Naturally, the reader might ask which of the elements listed by the author are present in the existing EU community and which ones are not, particularly since Petr Drulák regards the outlines of the present-day European Union as the basis for a new incarnation of Western Europe. Is it “love” that is missing in an EU that is strictly secular, technical and based on regulation of commodities? Or is it rather the nation, the oft-invoked single European demos that is missing? Here, too, the book does not go deep enough.

When Will the Turning Point Come?

Nearing his conclusion Petr Drulák adds that a “renewed fraternity can grow from a narrative or narratives” in which the essential elements of the potential glue mentioned above are cultivated in a new way and which grapple with the need for a mystic union between the individual and society on the one hand and God or the universe on the other.

This, however, adds even more complexity and generates more questions than answers.

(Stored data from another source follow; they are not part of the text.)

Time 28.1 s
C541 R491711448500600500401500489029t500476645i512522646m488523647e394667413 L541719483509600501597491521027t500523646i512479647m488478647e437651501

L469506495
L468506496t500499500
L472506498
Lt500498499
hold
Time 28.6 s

For where is this development supposed to come from and what form will it take?

The author believes that it will grow out of the “discontent of the people” with the state of their societies and that it will take the form of a “protest movement.” Such a movement can have the chance of making its mark in history only if it represents as many social and professional groups as possible and, while having its national epicenters, only if it involves the entire West, is based on inclusive discussions and grapples with the human desire for the infinite. And—that’s all. By the end of the book, the reader is left with the impression that he or she doesn’t have any idea how the West and the community to which he or she belongs can be salvaged.

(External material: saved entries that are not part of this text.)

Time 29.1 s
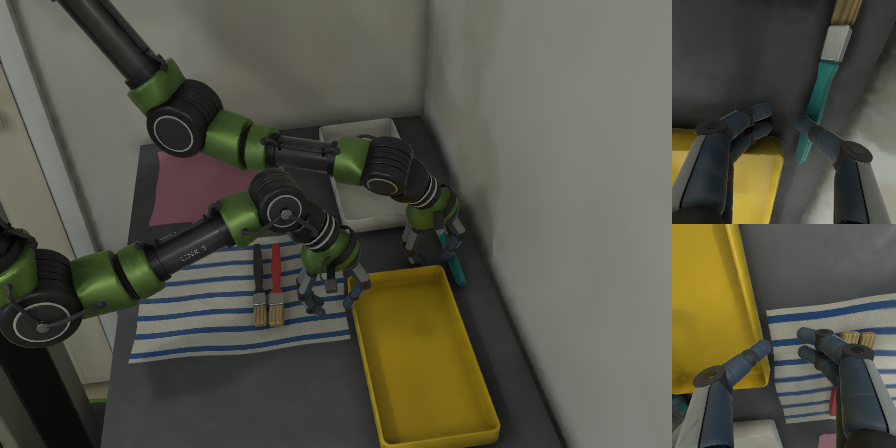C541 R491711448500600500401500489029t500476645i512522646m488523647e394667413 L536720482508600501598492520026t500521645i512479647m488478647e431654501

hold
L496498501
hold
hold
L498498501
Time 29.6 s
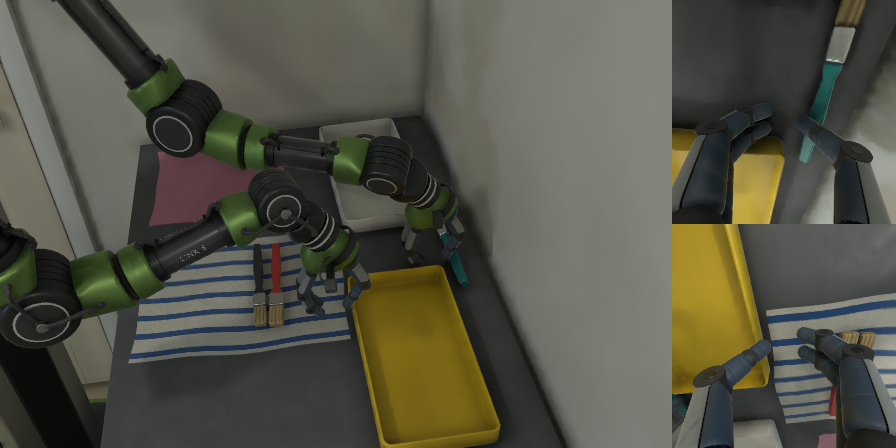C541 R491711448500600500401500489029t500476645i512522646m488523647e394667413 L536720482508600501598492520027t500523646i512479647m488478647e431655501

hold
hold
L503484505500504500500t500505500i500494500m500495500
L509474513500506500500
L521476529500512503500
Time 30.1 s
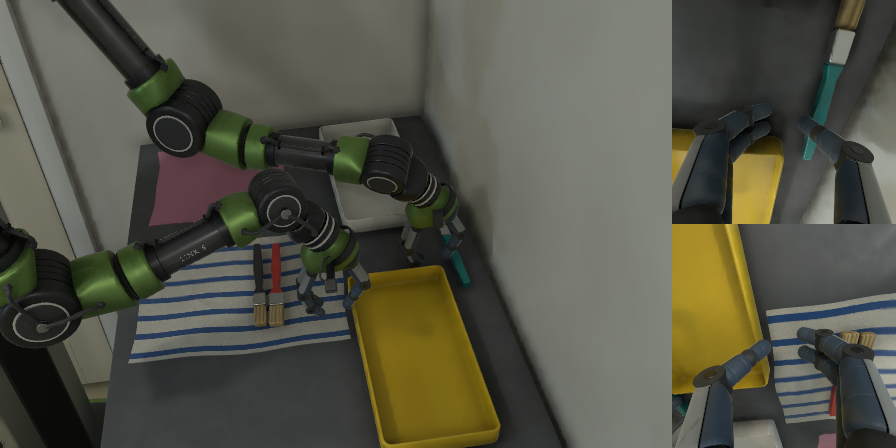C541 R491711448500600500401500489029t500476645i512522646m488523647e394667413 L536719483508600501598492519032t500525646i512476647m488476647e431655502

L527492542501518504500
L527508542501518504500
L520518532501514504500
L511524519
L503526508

However, it would be unfair to blame the author for this. The turning point is not easy to predict and is often impossible to recognize as such, even as and when it happens and even if it is very clearly outlined. Who would have thought that the self-immolation of the Tunisian street vendor Mohamed Bouazizi would spark off a revolution throughout the Arab world?

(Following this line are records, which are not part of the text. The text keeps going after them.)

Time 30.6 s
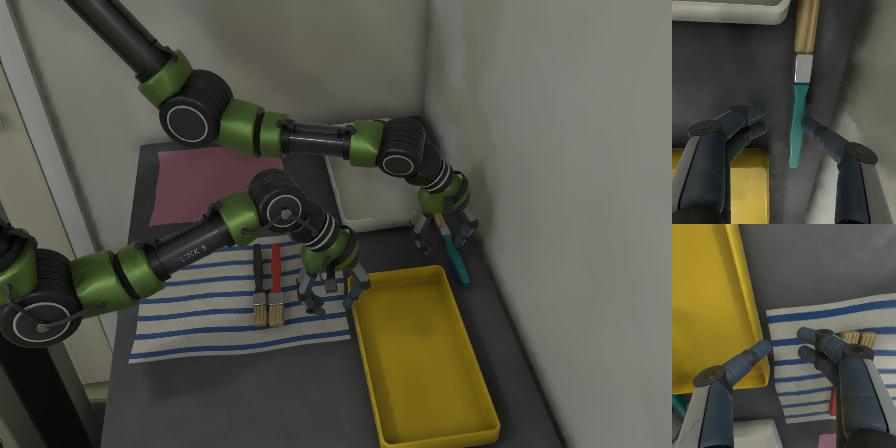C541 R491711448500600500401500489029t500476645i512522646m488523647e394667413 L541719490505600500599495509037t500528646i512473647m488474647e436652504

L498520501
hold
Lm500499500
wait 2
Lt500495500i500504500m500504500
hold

Petr Drulák is right to say that many decisive events depend on forces nobody can control. That is why his book does not provide for a fast and easy step-by-step renewal of the West recipe. After all, providing this kind of exit for today is not the job of an academic, since specific recipes are pre-eminently a task for politics, rather than political science.

It is just a pity that the author has not expanded this section of the book by adding a few pages covering the protest movements that have recently emerged in the West, the Occupy movement in particular.

Occupy has met the requirements of a supranational movement motivated by popular discontent: it has involved several social groups and elements of positive democracy (active and selfless interest in public affairs on the part of most participants and their willingness to give the movement the “gift” of labor, time, etc.) and possibly, in a wider sense, also love, as defined by Petr Drulák. That is why an analysis of this type of protest movement through the author’s optics might help the reader anticipate a future “grand narrative” and assess future political recipes.

Students Who Haven’t Been

In my introduction, I said that this publication can be read as a textbook. Its strength lies in the fact that, as opposed to many textbooks, it is not sterile in spite of the occasionally excessively encyclopedic style. This is because it uses “live matter”—our present—and that gives it an urgency. Its weakness consists in the fact that it is most likely to miss its key “student” audience. The Politics of Indifference: the Czech Republic and the West in Crisis will be read mostly by people who are already interested in the issue whereas, in fact, it ought to be read mainly by those who long to be our leaders and want us to enable their ambitions. Most of these people are unlikely to read it. That, however, is hardly Petr Drulák’s fault.

Katerina Šafaříková

Katerina Šafaříková is a Czech journalist who covers mostly the Czech foreign policy and the EU matters. She now works for Česká Pozice, an online investigative media.